Beau show-down: Shearer, Gable, Howard

“His beauty was thrilling” Shearer said of Gable in A Free Soul. “He was beautiful from his head to his feet. He was rhythmic, unconsciously alive with powerful grace. Like a jungle animal.” During her marriage to the frail Irving Thalberg, Shearer channeled her powerful sexuality into her screen portrayals. Mick LaSalle, in his book Complicated Women, adores Shearer unreservedly and proposes that her adventurous on-screen sexuality was unique. Even in modern films, he says, the Double Standard still exists, where an interest in sex (not love) brands a woman a crackpot, and probably a dangerous one. James Wolcott isn’t buying, though. In a hilarious article on Pre-Code films in the April 2001 Vanity Fair, he says tartly, “Sympathetic as I am to underdogs, lost causes and rainy walks on the beach, I regret to report that Shearer diehards are worshiping the wrong goddess. After watching a succession of Shearer’s available Pre-Code films, I’m afraid she’s every bit the sugary dewdrop her detractors claim, a cameo brooch of an actress who’s never going to seem contemporary despite the earnest efforts of her advocates to play up her racier films and rebrand her as a pioneer of do-me feminism.” I find myself between these two camps. Shearer never rids herself of a taint of the grande dame manner, but her plunge into a rogue sexuality is fascinating.

Caught en negligee (tangerine silk velvet, to be precise) in Gable’s apartment: Barrymore and Shearer

It was a mark of prestige that an actress could require “Gowns by Adrian” in her contract. As head designer, Gilbert Adrian chose the films on which he wished to work, reporting only to studio heads Louis B. Mayer and Irving Thalberg. “When Adrian made a sketch, no producer or director dared to change it” according to John B. Scura, who toiled in the MGM wardrobe dept for 41 years. Shearer would get two versions of a gown, from which she could choose, a major concession, I’m sure. Hedda Hopper wrote, “Because his clothes are worn by the biggest stars in the biggest pictures he has had more influence on women’s clothes than any man in history.” (Laura Jacobs) And, for anyone who loves old movies, his clothes are still the objects of panting desire.

Why our clothes don’t look like moviestar clothes. Adrian’s assistant Hannah Lindfors presses Norma Shearer’s lounging pajamas on the set of “Private Lives”.

Adrian excelled at clinging, bias-cut dresses, worn without undergarments, of course. His exqusite gowns for wisecracking Jean Harlow are most famous, but he did them for Shearer, too. He called them, “Norma’s nightgowns.” In A Free Soul, she daringly wears a thin slip-like dress to a snooty dinner party, but luckily is perfectly attired to be ravished by Clark Gable in his hideaway later in the evening. The intricately cut silk charmeuse glistens entrancingly as each section of the dress reflects light differently. Shearer said, “The dress has to fit you mentally as well as physically. You must imbue the clothes with your own personality.” Photoplay said “Her clothes are breathtaking in their daring, but you couldn’t get away with them in your drawing room.” Hedda Hopper wrote of it two decades later, “It was a form-fitting dress of white satin without a stitch on underneath…it out-Harlowed anything Jean ever put on her back.”

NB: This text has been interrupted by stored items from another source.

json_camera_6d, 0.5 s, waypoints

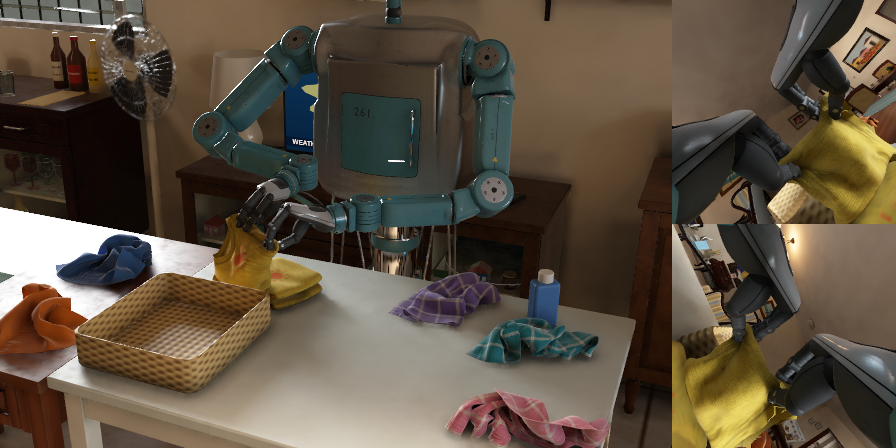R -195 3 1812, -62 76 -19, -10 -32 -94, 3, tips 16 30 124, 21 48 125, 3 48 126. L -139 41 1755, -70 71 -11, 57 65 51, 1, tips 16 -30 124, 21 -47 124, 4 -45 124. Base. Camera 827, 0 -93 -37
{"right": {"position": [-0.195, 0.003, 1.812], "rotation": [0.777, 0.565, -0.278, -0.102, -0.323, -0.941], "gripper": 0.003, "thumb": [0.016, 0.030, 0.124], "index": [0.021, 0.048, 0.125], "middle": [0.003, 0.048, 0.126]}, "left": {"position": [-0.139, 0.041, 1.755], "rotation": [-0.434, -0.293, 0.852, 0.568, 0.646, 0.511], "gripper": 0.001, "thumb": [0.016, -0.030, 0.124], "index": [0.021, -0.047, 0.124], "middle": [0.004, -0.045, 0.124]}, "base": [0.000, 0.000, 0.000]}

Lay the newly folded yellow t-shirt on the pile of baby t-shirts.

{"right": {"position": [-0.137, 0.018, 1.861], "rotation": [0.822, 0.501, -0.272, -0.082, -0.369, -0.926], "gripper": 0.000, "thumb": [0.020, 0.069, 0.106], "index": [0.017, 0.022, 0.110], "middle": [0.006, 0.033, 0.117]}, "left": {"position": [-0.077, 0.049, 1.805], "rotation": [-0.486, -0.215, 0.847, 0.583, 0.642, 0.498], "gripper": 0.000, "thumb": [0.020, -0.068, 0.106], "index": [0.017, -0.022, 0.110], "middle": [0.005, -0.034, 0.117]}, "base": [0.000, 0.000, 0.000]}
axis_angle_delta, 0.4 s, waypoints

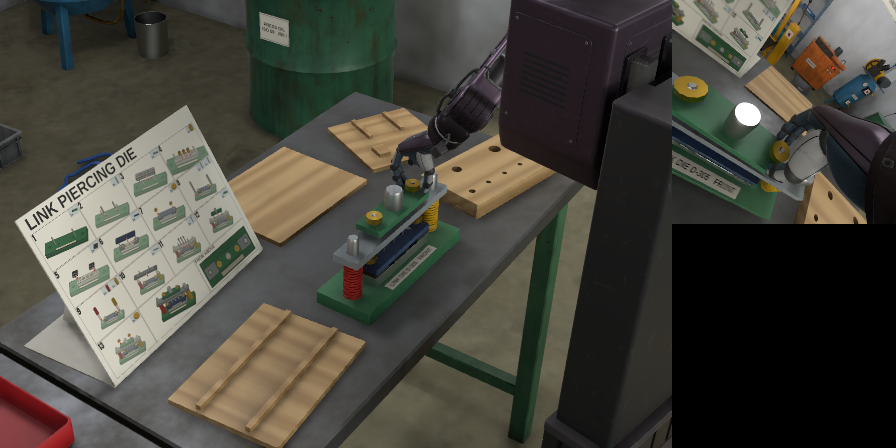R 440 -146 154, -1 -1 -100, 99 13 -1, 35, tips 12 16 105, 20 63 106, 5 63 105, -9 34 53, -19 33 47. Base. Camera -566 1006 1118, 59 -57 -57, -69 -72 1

“Clark Gable, filmdom’s newest meteor, plays the gangster who almost ruins the heroine’s life in “A Free Soul,” Norma Shearer’s newest screen success. This is based on Adela Rogers St. Johns’ novel.” And, in the capsule review: “Although Norma Shearer is by no means a new actress, she continues on the up-grade. Class A.”

Molly Haskell wrote recently in the New York Times, “With all the freedoms at our disposal, with all the privileges both sexual and professional claimed by women, there’s something in the swagger of those Pre-Code divas that can thrill shock, appall and delight and make us wonder what we have lost in the last seven decades.”

From Hilda Price’s 1932 movie star scrapbook. Norma’s name is penciled across her hips.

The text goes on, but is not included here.